Groupes de patients à exclure : qui doit éviter la vaccination à 70 ans ?
Shingrix, vaccin recombinant, séduit par son efficacité et sa tolérance. Cependant, la prudence reste de mise pour quelques profils précis. Les recommandations françaises ciblent les plus de 65 ans, mais certaines situations médicales imposent un examen plus minutieux.
Contre-indications et précautions
Voici les situations où la vaccination contre le zona doit être repoussée, voire écartée :
- Antécédent d’allergie à l’un des composants du vaccin, en particulier la glycoprotéine E ou l’adjuvant AS01B.
- Réaction anaphylactique après une dose précédente de Shingrix.
- Maladie aiguë fébrile et sévère : dans ce cas, il vaut mieux différer l’injection.
Pour les personnes immunodéprimées, la donne a changé : la vaccination n’est plus systématiquement prohibée. Néanmoins, en cas de maladie auto-immune évolutive ou d’antécédents neurologiques graves (par exemple, syndrome de Guillain-Barré), le risque doit être soigneusement pesé. La littérature médicale relève de rares complications, ce qui nécessite une décision individualisée.
La vaccination n’est généralement pas proposée aux patients en phase aiguë sévère non stabilisée, ni à ceux sous immunosuppresseurs lourds. Un épisode de zona récent invite souvent à différer, mais pas à écarter définitivement la protection vaccinale. Dans tous les cas, la décision se prend à l’issue d’un échange approfondi avec le médecin, en tenant compte de l’état de santé général et des traitements suivis.
Parler à son médecin : la meilleure façon d’obtenir un avis personnalisé
Avant toute vaccination à 70 ans, une consultation médicale s’impose. L’état de santé, les antécédents, les traitements en cours, tout doit être passé au crible. C’est ce dialogue qui permet d’évaluer finement le rapport bénéfice-risque, en fonction du risque de zona, de ses complications, mais aussi des potentiels effets indésirables du vaccin.
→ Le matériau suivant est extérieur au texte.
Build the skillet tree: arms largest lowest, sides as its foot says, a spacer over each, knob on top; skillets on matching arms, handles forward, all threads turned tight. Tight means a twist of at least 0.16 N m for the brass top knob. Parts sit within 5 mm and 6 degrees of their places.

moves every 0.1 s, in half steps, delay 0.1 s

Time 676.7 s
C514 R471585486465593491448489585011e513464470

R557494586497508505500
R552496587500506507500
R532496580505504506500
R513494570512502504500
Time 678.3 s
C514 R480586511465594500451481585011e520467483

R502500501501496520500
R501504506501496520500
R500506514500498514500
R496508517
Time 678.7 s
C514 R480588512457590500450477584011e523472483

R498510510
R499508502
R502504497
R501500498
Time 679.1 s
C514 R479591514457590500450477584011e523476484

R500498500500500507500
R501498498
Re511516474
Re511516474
Le médecin ajuste sa recommandation en fonction du parcours de chacun. À titre d’exemple, une personne traitée pour une maladie chronique ou suivie pour un trouble auto-immun n’aura pas la même réponse qu’un senior en parfaite santé. Des antécédents allergiques ou une infection aiguë récente peuvent aussi peser dans la balance. Ce temps d’échange permet d’envisager toutes les alternatives.
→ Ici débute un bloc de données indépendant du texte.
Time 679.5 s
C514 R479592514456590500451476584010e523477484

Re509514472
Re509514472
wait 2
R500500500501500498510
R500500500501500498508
Si la vaccination n’est pas retenue, une surveillance accrue sera proposée, et le recours précoce à un antiviral comme le valaciclovir (Zelitrex) pourra être anticipé en cas de réveil du virus. Cette approche personnalisée, alignée avec les dernières recommandations et données issues de la pharmacovigilance, offre une vraie sécurité.
Loin de se limiter à l’acte vaccinal, cet accompagnement aborde aussi la prévention, la détection des premiers symptômes, sans oublier la gestion des douleurs post-zostériennes. Les patients disposent ainsi d’une information transparente, précise et actualisée. Le choix se fait alors en connaissance de cause, main dans la main avec le praticien.
Au bout du compte, il ne s’agit pas seulement de cocher une case vaccinale sur un carnet de santé, mais d’offrir à chaque senior la possibilité d’avancer l’esprit plus tranquille, sans se laisser surprendre par un ennemi que l’on croyait endormi.